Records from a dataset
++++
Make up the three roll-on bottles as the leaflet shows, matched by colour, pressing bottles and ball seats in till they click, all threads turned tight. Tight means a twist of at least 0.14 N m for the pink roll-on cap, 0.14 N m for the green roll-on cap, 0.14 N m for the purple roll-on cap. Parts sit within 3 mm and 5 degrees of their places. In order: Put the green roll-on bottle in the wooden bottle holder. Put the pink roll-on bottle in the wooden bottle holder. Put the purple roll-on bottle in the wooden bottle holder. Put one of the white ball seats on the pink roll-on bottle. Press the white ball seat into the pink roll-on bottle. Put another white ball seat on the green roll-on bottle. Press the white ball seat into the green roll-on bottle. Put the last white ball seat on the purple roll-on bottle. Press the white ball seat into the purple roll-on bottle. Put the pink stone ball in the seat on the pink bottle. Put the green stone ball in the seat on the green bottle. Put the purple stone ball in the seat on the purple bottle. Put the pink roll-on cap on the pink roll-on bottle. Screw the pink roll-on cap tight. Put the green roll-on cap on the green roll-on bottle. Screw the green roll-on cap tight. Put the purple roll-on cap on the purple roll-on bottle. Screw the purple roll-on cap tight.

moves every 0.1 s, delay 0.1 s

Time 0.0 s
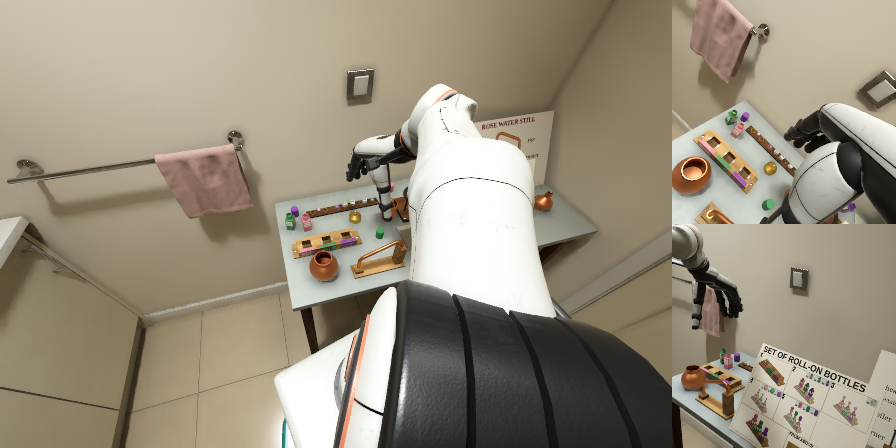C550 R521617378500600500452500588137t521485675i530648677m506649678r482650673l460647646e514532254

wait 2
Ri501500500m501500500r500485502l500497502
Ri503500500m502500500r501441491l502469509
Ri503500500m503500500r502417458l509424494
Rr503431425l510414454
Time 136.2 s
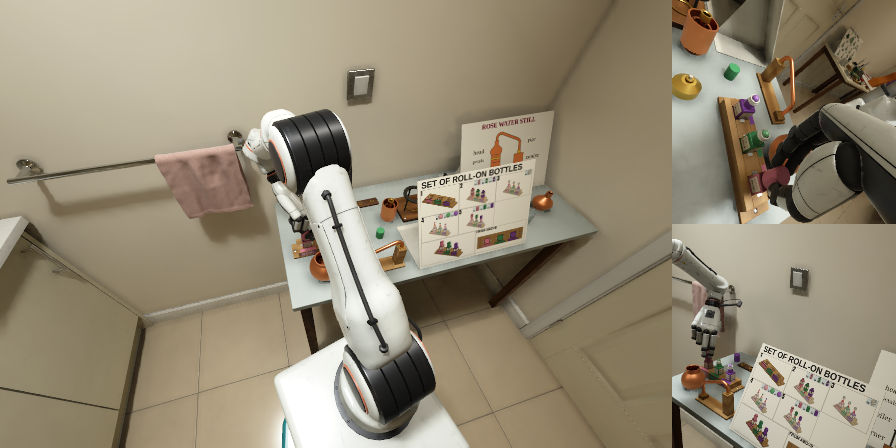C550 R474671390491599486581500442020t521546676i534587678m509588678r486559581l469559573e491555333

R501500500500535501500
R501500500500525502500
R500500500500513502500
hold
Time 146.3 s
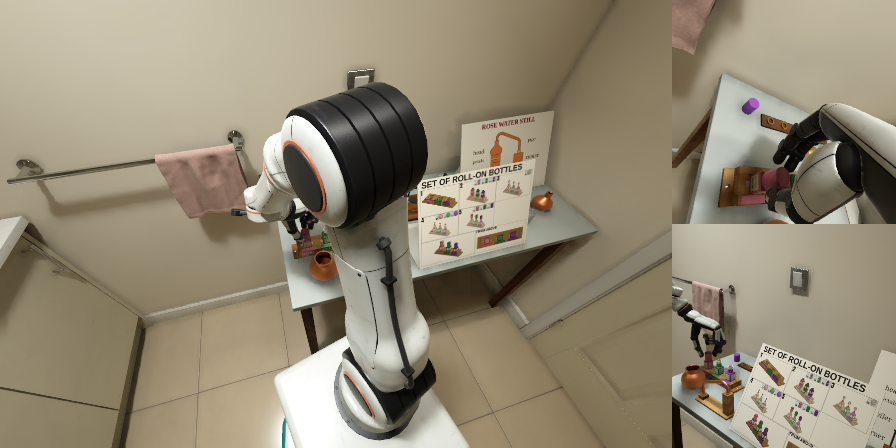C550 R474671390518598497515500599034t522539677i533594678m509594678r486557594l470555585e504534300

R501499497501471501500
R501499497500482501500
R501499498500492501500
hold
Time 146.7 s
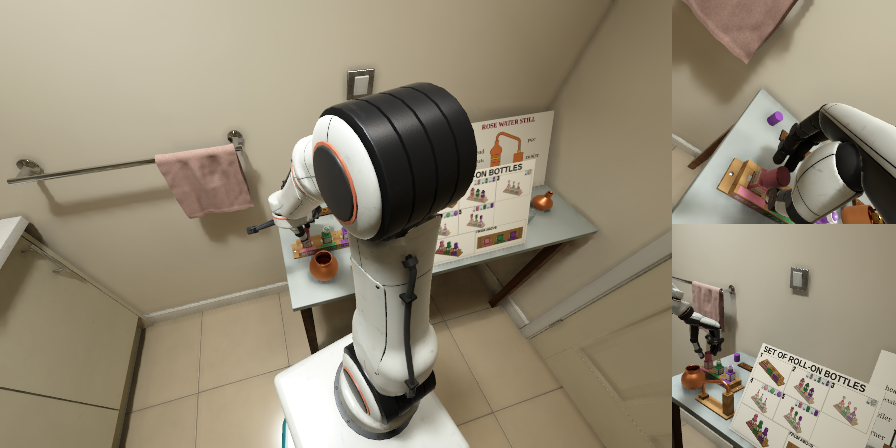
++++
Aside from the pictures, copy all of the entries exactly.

Make up the three roll-on bottles as the leaflet shows, matched by colour, pressing bottles and ball seats in till they click, all threads turned tight. Tight means a twist of at least 0.14 N m for the pink roll-on cap, 0.14 N m for the green roll-on cap, 0.14 N m for the purple roll-on cap. Parts sit within 3 mm and 5 degrees of their places. In order: Put the green roll-on bottle in the wooden bottle holder. Put the pink roll-on bottle in the wooden bottle holder. Put the purple roll-on bottle in the wooden bottle holder. Put one of the white ball seats on the pink roll-on bottle. Press the white ball seat into the pink roll-on bottle. Put another white ball seat on the green roll-on bottle. Press the white ball seat into the green roll-on bottle. Put the last white ball seat on the purple roll-on bottle. Press the white ball seat into the purple roll-on bottle. Put the pink stone ball in the seat on the pink bottle. Put the green stone ball in the seat on the green bottle. Put the purple stone ball in the seat on the purple bottle. Put the pink roll-on cap on the pink roll-on bottle. Screw the pink roll-on cap tight. Put the green roll-on cap on the green roll-on bottle. Screw the green roll-on cap tight. Put the purple roll-on cap on the purple roll-on bottle. Screw the purple roll-on cap tight.

moves every 0.1 s, delay 0.1 s

Time 0.0 s
C550 R521617378500600500452500588137t521485675i530648677m506649678r482650673l460647646e514532254

wait 2
Ri501500500m501500500r500485502l500497502
Ri503500500m502500500r501441491l502469509
Ri503500500m503500500r502417458l509424494
Rr503431425l510414454
Time 136.2 s
C550 R474671390491599486581500442020t521546676i534587678m509588678r486559581l469559573e491555333

R501500500500535501500
R501500500500525502500
R500500500500513502500
hold
Time 146.3 s
C550 R474671390518598497515500599034t522539677i533594678m509594678r486557594l470555585e504534300

R501499497501471501500
R501499497500482501500
R501499498500492501500
hold
Time 146.7 s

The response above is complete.